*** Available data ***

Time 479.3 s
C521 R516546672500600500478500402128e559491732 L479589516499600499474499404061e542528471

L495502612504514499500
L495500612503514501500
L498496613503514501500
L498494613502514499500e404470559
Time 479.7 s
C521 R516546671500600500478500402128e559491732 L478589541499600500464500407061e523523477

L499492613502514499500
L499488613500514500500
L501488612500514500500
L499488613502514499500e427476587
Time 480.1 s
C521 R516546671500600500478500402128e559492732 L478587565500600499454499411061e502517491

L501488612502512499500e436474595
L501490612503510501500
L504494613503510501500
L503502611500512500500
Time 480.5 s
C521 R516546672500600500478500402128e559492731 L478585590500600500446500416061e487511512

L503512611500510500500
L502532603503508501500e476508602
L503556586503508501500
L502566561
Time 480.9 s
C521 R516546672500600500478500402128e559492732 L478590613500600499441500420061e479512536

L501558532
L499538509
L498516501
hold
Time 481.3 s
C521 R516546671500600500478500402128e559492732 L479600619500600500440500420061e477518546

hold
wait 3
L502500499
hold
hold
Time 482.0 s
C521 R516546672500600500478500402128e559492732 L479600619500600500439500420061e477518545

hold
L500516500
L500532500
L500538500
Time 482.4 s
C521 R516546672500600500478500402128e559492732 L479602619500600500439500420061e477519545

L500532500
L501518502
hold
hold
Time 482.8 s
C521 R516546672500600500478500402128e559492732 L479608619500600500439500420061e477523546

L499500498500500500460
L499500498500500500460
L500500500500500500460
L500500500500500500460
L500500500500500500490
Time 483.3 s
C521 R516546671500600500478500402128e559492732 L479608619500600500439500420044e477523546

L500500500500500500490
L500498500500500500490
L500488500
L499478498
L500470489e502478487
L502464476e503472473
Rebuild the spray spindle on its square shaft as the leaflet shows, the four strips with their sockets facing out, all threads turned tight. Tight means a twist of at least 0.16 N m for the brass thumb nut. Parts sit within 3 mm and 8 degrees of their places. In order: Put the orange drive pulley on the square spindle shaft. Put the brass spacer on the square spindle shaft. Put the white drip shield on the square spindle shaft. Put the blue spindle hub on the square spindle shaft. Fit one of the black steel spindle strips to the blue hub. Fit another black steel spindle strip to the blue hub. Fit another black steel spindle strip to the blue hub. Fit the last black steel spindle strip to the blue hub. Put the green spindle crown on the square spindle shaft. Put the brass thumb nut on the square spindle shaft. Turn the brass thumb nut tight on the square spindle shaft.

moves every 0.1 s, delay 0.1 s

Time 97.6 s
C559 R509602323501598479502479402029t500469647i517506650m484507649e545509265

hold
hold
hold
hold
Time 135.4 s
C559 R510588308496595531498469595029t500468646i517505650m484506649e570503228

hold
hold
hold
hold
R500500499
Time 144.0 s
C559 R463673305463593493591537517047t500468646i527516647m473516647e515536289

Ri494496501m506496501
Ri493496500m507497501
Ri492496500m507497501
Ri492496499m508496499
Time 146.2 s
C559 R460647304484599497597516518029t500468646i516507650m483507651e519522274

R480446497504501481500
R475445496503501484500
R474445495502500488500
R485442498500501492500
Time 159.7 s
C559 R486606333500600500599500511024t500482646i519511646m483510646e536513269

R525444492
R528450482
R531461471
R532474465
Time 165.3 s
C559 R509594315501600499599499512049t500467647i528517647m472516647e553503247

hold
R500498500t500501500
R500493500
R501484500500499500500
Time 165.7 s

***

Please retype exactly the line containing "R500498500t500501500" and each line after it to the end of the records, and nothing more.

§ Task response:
R500498500t500501500
R500493500
R501484500500499500500
Time 165.7 s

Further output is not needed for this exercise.